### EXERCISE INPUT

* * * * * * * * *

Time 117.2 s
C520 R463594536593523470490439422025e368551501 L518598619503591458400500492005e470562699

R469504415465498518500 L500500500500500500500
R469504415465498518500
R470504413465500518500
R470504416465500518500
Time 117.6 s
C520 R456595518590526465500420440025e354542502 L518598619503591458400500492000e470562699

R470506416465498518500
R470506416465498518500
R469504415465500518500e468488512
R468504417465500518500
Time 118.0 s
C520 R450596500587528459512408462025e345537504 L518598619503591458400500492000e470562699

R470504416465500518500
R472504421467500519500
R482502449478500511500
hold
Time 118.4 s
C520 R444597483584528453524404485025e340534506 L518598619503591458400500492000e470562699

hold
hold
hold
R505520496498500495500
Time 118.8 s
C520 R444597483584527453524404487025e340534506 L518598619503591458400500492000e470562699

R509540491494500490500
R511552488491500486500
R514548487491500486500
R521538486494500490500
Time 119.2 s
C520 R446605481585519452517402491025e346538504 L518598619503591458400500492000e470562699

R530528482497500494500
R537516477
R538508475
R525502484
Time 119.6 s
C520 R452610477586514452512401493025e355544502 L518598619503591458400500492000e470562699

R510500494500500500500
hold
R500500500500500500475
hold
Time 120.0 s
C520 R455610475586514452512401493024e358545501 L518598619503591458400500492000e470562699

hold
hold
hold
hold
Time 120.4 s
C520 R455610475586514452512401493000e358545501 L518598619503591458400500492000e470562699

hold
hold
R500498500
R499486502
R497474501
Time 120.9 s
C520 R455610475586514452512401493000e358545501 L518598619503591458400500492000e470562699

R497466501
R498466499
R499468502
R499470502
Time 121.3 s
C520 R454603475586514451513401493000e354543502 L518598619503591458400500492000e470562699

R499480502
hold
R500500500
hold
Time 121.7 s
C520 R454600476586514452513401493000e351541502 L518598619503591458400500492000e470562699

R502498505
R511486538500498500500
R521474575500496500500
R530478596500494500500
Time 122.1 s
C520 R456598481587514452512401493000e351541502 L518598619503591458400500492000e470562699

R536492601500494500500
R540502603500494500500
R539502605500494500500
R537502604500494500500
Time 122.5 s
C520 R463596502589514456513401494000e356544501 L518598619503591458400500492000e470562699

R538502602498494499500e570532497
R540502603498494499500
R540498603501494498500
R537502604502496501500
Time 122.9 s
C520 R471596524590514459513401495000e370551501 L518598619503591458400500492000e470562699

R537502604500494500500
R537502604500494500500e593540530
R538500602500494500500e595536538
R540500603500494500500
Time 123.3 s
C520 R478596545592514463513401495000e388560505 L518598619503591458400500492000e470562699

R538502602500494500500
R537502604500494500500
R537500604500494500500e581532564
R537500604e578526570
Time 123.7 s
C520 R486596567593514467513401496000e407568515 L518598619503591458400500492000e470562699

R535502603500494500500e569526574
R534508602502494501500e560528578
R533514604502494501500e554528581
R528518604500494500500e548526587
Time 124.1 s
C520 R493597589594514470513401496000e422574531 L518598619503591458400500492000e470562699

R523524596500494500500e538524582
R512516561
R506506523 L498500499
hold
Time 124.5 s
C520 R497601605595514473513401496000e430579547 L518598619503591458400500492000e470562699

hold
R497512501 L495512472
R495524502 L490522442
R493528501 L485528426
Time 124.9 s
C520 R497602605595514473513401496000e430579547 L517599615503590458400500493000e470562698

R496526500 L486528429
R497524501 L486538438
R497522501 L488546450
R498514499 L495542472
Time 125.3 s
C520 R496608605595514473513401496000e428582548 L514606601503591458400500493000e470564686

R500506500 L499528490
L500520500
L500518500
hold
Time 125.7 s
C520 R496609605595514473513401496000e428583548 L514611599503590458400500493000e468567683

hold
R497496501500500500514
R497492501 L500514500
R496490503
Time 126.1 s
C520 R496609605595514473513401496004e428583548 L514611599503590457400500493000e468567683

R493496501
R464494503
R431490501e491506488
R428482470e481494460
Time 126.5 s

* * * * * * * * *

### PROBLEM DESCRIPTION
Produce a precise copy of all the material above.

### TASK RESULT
Time 117.2 s
C520 R463594536593523470490439422025e368551501 L518598619503591458400500492005e470562699

R469504415465498518500 L500500500500500500500
R469504415465498518500
R470504413465500518500
R470504416465500518500
Time 117.6 s
C520 R456595518590526465500420440025e354542502 L518598619503591458400500492000e470562699

R470506416465498518500
R470506416465498518500
R469504415465500518500e468488512
R468504417465500518500
Time 118.0 s
C520 R450596500587528459512408462025e345537504 L518598619503591458400500492000e470562699

R470504416465500518500
R472504421467500519500
R482502449478500511500
hold
Time 118.4 s
C520 R444597483584528453524404485025e340534506 L518598619503591458400500492000e470562699

hold
hold
hold
R505520496498500495500
Time 118.8 s
C520 R444597483584527453524404487025e340534506 L518598619503591458400500492000e470562699

R509540491494500490500
R511552488491500486500
R514548487491500486500
R521538486494500490500
Time 119.2 s
C520 R446605481585519452517402491025e346538504 L518598619503591458400500492000e470562699

R530528482497500494500
R537516477
R538508475
R525502484
Time 119.6 s
C520 R452610477586514452512401493025e355544502 L518598619503591458400500492000e470562699

R510500494500500500500
hold
R500500500500500500475
hold
Time 120.0 s
C520 R455610475586514452512401493024e358545501 L518598619503591458400500492000e470562699

hold
hold
hold
hold
Time 120.4 s
C520 R455610475586514452512401493000e358545501 L518598619503591458400500492000e470562699

hold
hold
R500498500
R499486502
R497474501
Time 120.9 s
C520 R455610475586514452512401493000e358545501 L518598619503591458400500492000e470562699

R497466501
R498466499
R499468502
R499470502
Time 121.3 s
C520 R454603475586514451513401493000e354543502 L518598619503591458400500492000e470562699

R499480502
hold
R500500500
hold
Time 121.7 s
C520 R454600476586514452513401493000e351541502 L518598619503591458400500492000e470562699

R502498505
R511486538500498500500
R521474575500496500500
R530478596500494500500
Time 122.1 s
C520 R456598481587514452512401493000e351541502 L518598619503591458400500492000e470562699

R536492601500494500500
R540502603500494500500
R539502605500494500500
R537502604500494500500
Time 122.5 s
C520 R463596502589514456513401494000e356544501 L518598619503591458400500492000e470562699

R538502602498494499500e570532497
R540502603498494499500
R540498603501494498500
R537502604502496501500
Time 122.9 s
C520 R471596524590514459513401495000e370551501 L518598619503591458400500492000e470562699

R537502604500494500500
R537502604500494500500e593540530
R538500602500494500500e595536538
R540500603500494500500
Time 123.3 s
C520 R478596545592514463513401495000e388560505 L518598619503591458400500492000e470562699

R538502602500494500500
R537502604500494500500
R537500604500494500500e581532564
R537500604e578526570
Time 123.7 s
C520 R486596567593514467513401496000e407568515 L518598619503591458400500492000e470562699

R535502603500494500500e569526574
R534508602502494501500e560528578
R533514604502494501500e554528581
R528518604500494500500e548526587
Time 124.1 s
C520 R493597589594514470513401496000e422574531 L518598619503591458400500492000e470562699

R523524596500494500500e538524582
R512516561
R506506523 L498500499
hold
Time 124.5 s
C520 R497601605595514473513401496000e430579547 L518598619503591458400500492000e470562699

hold
R497512501 L495512472
R495524502 L490522442
R493528501 L485528426
Time 124.9 s
C520 R497602605595514473513401496000e430579547 L517599615503590458400500493000e470562698

R496526500 L486528429
R497524501 L486538438
R497522501 L488546450
R498514499 L495542472
Time 125.3 s
C520 R496608605595514473513401496000e428582548 L514606601503591458400500493000e470564686

R500506500 L499528490
L500520500
L500518500
hold
Time 125.7 s
C520 R496609605595514473513401496000e428583548 L514611599503590458400500493000e468567683

hold
R497496501500500500514
R497492501 L500514500
R496490503
Time 126.1 s
C520 R496609605595514473513401496004e428583548 L514611599503590457400500493000e468567683

R493496501
R464494503
R431490501e491506488
R428482470e481494460
Time 126.5 s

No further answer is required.